9.1. Running the Example
Below is an example that uses the code above to run a bag of echo commands.
As usual, we start by importing the radical.pilot module and initializing the reporter facility used for printing well formatted runtime and progress information.
[1]:
import os
import sys
verbose = os.environ.get('RADICAL_PILOT_VERBOSE', 'REPORT')
os.environ['RADICAL_PILOT_VERBOSE'] = verbose
import radical.pilot as rp
import radical.utils as ru
report = ru.Reporter(name='radical.pilot')
report.title('Getting Started (RP version %s)' % rp.version)
================================================================================
Getting Started (RP version 1.18.1)
================================================================================
We will now import the dotenv module for fetching our environment variables. To create a new Session, you need to provide the URL of a MongoDB server which we will fetch from our .env file.
We will set the resource value to ‘local.localhost’. Using a resource key other than local.localhost implicitly tells RADICAL-Pilot that it is targeting a remote resource.
[2]:
from dotenv import load_dotenv
load_dotenv()
RADICAL_PILOT_DBURL = os.getenv("RADICAL_PILOT_DBURL")
os.environ['RADICAL_PILOT_DBURL'] = RADICAL_PILOT_DBURL
resource = 'local.localhost'
session = rp.Session()
new session: [rp.session.2e03c8f2-70bd-11ed-9f46-0242ac110002] \
database : [mongodb://kartikmodi:****@95.217.193.116:27017/rp_km] ok
All other pilot code is now tried/excepted. If an exception is caught, we can rely on the session object to exist and be valid, and we can thus tear the whole RP stack down via a ‘session.close()’ call in the ‘finally’ clause.
[3]:
def create_pilot_descriptions(resource):
# read the config used for resource details
report.info('read config')
config = ru.read_json('../config.json')
report.ok('>>ok\n')
report.header('submit pilots')
# Define an [n]-core local pilot that runs for [x] minutes
# Here we use a dict to initialize the description object
pd_init = {
'resource' : resource,
'runtime' : 15, # pilot runtime (min)
'exit_on_error' : True,
'project' : config[resource].get('project', None),
'queue' : config[resource].get('queue', None),
'access_schema' : config[resource].get('schema', None),
'cores' : config[resource].get('cores', 1),
'gpus' : config[resource].get('gpus', 0),
}
pdesc = rp.PilotDescription(pd_init)
return pdesc
[4]:
def launch_pilots(session,pdesc):
# Add a Pilot Manager. Pilot managers manage one or more Pilots.

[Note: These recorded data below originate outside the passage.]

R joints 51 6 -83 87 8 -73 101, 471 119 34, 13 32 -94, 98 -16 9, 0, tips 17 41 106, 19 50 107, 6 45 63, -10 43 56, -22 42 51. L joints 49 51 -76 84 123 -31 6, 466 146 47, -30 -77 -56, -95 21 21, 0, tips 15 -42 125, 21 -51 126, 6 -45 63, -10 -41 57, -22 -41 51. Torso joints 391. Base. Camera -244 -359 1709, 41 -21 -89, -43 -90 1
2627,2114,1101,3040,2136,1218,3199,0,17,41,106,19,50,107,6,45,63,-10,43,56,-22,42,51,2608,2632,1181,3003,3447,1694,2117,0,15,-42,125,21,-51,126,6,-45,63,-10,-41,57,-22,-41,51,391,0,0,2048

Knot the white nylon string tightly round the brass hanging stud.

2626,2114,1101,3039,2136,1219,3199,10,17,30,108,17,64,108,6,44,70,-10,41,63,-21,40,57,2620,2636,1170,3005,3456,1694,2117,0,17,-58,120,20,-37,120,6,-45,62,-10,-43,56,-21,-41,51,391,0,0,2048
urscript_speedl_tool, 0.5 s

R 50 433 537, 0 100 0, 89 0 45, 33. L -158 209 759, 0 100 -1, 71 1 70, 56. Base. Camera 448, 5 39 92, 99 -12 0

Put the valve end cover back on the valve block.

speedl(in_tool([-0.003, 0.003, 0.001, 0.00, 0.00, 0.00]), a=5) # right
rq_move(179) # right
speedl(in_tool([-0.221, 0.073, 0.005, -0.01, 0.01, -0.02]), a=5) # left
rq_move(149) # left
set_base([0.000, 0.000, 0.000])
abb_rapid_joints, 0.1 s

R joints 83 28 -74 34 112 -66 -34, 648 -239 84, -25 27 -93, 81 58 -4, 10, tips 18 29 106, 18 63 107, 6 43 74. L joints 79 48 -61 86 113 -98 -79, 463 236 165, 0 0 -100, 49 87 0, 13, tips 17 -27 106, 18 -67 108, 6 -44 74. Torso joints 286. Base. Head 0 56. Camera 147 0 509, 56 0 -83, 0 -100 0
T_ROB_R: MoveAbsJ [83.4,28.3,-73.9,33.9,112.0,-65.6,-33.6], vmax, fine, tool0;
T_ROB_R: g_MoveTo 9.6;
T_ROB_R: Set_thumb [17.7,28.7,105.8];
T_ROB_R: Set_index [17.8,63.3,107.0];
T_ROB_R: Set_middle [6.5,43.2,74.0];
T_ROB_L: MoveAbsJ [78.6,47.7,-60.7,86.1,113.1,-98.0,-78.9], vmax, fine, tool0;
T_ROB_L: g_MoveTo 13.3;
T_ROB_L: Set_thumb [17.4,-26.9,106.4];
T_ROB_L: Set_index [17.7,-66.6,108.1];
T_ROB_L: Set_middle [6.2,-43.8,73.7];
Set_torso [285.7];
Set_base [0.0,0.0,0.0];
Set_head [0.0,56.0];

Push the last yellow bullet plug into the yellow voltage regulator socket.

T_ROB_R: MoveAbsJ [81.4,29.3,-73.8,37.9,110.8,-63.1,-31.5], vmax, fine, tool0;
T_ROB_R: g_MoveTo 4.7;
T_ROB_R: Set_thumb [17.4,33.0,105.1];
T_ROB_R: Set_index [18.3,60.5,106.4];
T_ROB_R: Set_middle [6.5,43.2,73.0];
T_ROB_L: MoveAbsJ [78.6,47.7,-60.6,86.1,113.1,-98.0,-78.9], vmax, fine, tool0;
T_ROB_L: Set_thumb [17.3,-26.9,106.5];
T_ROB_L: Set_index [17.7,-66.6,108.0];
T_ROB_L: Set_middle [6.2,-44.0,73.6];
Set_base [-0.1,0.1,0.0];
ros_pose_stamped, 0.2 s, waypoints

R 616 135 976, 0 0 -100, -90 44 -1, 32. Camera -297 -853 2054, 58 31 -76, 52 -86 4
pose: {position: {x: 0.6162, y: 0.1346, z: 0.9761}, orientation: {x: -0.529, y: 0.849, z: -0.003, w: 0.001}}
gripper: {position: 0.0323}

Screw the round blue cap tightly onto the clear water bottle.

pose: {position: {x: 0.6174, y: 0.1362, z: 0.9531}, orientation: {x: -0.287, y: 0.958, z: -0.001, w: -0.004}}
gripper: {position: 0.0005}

pmgr = rp.PilotManager(session=session)
# Launch the pilot.
pilot = pmgr.submit_pilots(pdesc)
return pilot
[5]:
def submit_tasks(pilot):
report.header('submit tasks')
# Register the Pilot in a TaskManager object.
tmgr = rp.TaskManager(session=session)
tmgr.add_pilots(pilot)
# Create a workload of Tasks.
# Each task runs a specific `echo` command
n = 10 # number of tasks to run
report.info('create %d task description(s)\n\t' % n)
tds = list()
for i in range(0, n):
# create a new Task description, and fill it.
# Here we don't use dict initialization.
td = rp.TaskDescription()
td.environment = {'TEST' : 'jabberwocky'}
td.executable = '/bin/echo'
td.arguments = ['$RP_TASK_ID greets $TEST']
tds.append(td)
report.progress()
report.ok('>>ok\n')
# Submit the previously created Task descriptions to the
# PilotManager. This will trigger the selected scheduler to start
# assigning Tasks to the Pilots.
tasks = tmgr.submit_tasks(tds)
# Wait for all tasks to reach a final state (DONE, CANCELED or FAILED).
report.header('gather results')
tmgr.wait_tasks()
return tasks
[6]:
def report_task_progress(tasks):
report.info('\n')
for task in tasks:
report.plain(' * %s: %s, exit: %3s, out: %s\n'
% (task.uid, task.state[:4],
task.exit_code, task.stdout.strip()[:35]))
[7]:
try:
pdesc = create_pilot_descriptions('local.localhost')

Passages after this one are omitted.